Google rewarded the researcher with a hefty bounty of $3,133.70 for the DevSite bug and $5,000 for the flaw in Google Play.

 

A security researcher recently discovered a pair of vulnerabilities in Google Cloud, DevSite, and Google Play allowing hackers to launch cross-site scripting (XSS) attacks, and creating the way for account hacking. 

The first vulnerability is a reflected XSS flaw in Google DevSite.
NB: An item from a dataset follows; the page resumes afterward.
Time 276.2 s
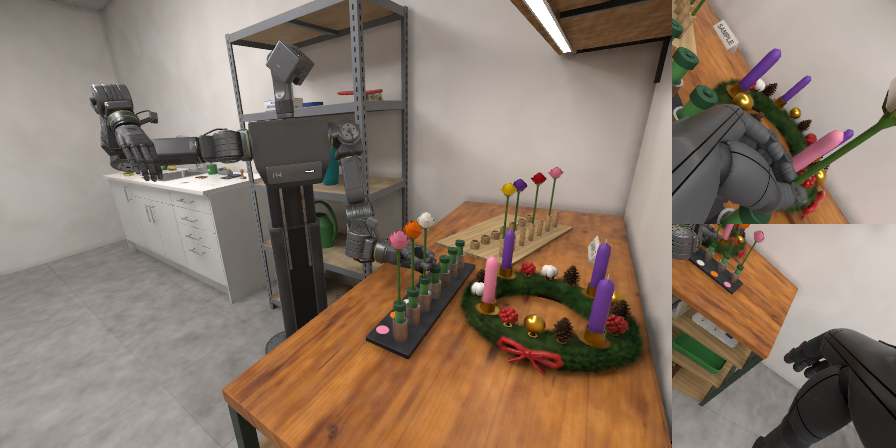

The hacker could exploit the vulnerability by employing malicious links to run JavaScript on the origins http://cloud.google.com and http://developers.google.com, meaning a malicious actor could read and alter its contents, circumventing the same-origin policy. 

“Due to a vulnerability in the server-side implementation of part of the URL was reflected as html so it was possible to get XSS on the origins using that component from the 404 page,” researcher ‘NDevTK’, explained in a blog post. 

The second vulnerability is a DOM-based XSS on Google Play. DOM-based XSS vulnerabilities usually arise when JavaScript takes data from an attacker-controllable source, such as the URL, and passes it to a sink that supports dynamic code execution, such as eval() or innerHTML. This allows hackers to implement malicious JavaScript, which typically paves a way to hijack other users’ accounts.

The researcher explained in his blog that the CSP would mitigate the Google Play XSS vulnerability. Yet, Google still preferred to reward the bug discovery with a hefty bounty of $3,133.70 for the DevSite bug and $5,000 for the vulnerability in Google Play. 

“On the search page of [the] Google Play console vulnerable code was run when the search resulted in an error. Getting an error was simple as doing /?search=& and because window.location includes the hash which never encodes ' it’s possible to escape the href context and set other html attributes. Unlike the DevSite XSS this is prevented by the CSP but was still awarded more by the panel,” the researcher added. 

Last year in November, a researcher at Persistent System unearthed cross-site scripting (XSS) vulnerability in Chrome’s ‘New Tab’ page (NTP) that allowed hackers to run arbitrary JavaScript code. The hackers exploited the vulnerability by sending an HTML file to the target that contained a cross-site request forgery (CSRF). 

If the target opened the file, the CSRF script started operating and the query was stored in the browser’s search history. When the user opened an NTP for a second time and clicked on the Google search bar, the malicious code was triggered.